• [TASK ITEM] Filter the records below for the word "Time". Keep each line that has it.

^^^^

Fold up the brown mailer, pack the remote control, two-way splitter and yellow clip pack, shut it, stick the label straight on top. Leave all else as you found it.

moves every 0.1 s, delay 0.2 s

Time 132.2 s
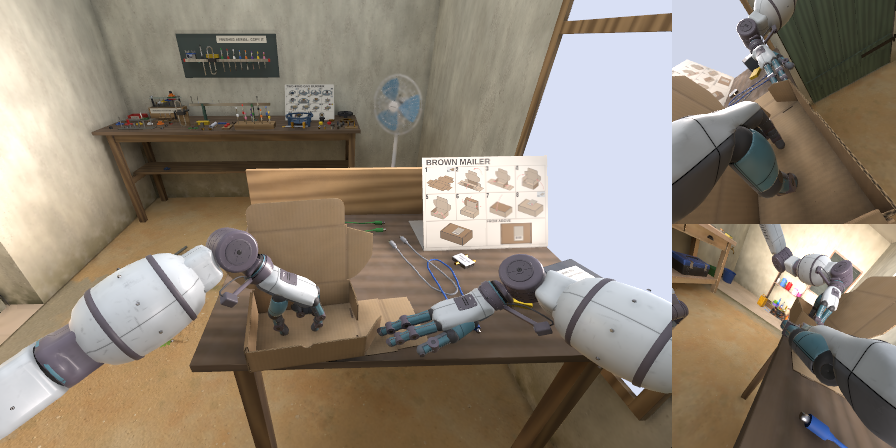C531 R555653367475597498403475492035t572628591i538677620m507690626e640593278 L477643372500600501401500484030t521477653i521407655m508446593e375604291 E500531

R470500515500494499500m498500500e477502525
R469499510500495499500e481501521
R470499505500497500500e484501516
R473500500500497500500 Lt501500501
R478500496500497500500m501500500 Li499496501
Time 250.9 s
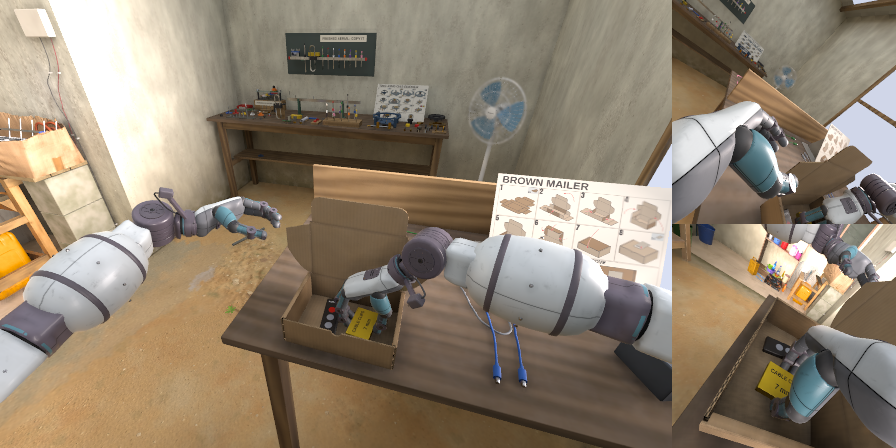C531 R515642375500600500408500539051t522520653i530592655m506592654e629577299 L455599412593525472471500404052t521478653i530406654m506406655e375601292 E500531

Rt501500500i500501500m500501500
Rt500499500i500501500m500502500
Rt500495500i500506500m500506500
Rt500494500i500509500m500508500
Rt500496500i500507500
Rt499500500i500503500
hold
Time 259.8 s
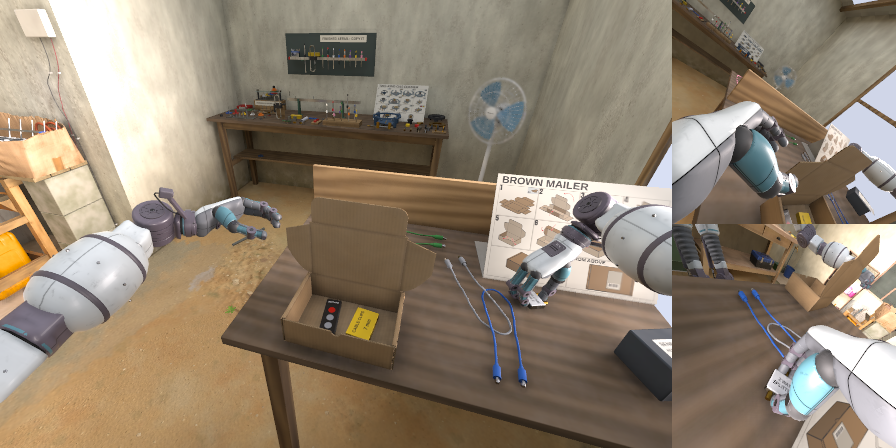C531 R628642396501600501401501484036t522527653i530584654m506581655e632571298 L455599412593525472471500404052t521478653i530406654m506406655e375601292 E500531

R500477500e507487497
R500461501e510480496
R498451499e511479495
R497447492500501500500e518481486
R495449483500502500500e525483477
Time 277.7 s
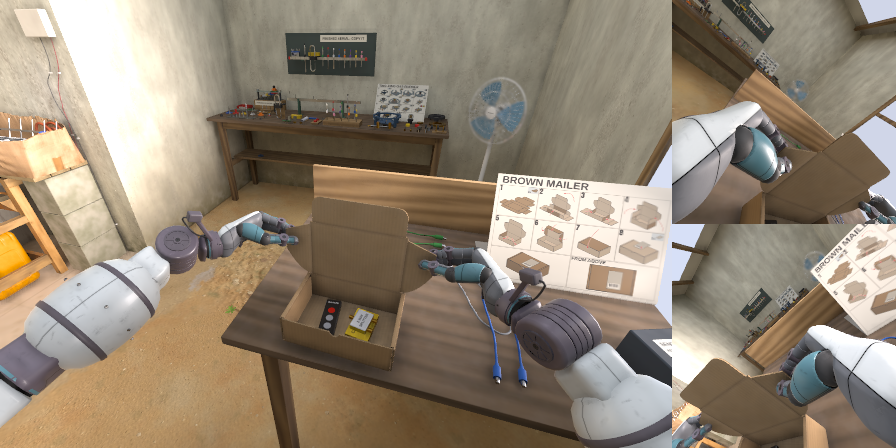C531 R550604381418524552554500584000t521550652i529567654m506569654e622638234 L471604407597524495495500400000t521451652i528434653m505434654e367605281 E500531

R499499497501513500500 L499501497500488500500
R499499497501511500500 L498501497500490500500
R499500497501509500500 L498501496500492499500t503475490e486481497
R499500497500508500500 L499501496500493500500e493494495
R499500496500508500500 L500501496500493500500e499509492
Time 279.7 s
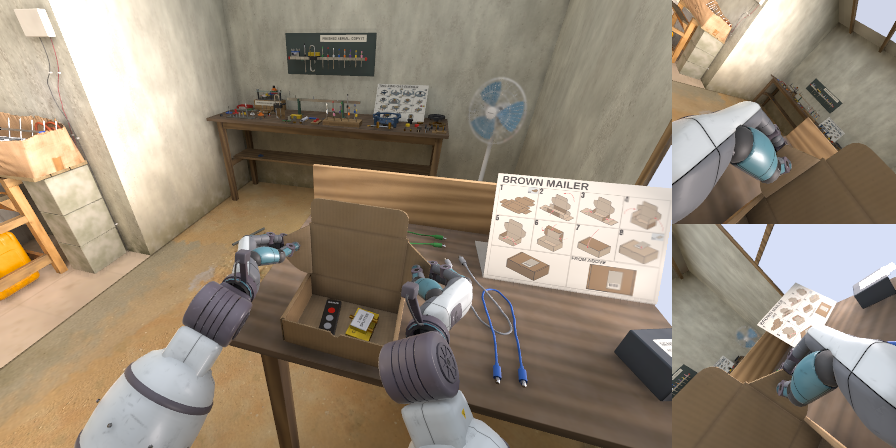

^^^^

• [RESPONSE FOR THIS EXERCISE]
Time 132.2 s
Time 250.9 s
Time 259.8 s
Time 277.7 s
Time 279.7 s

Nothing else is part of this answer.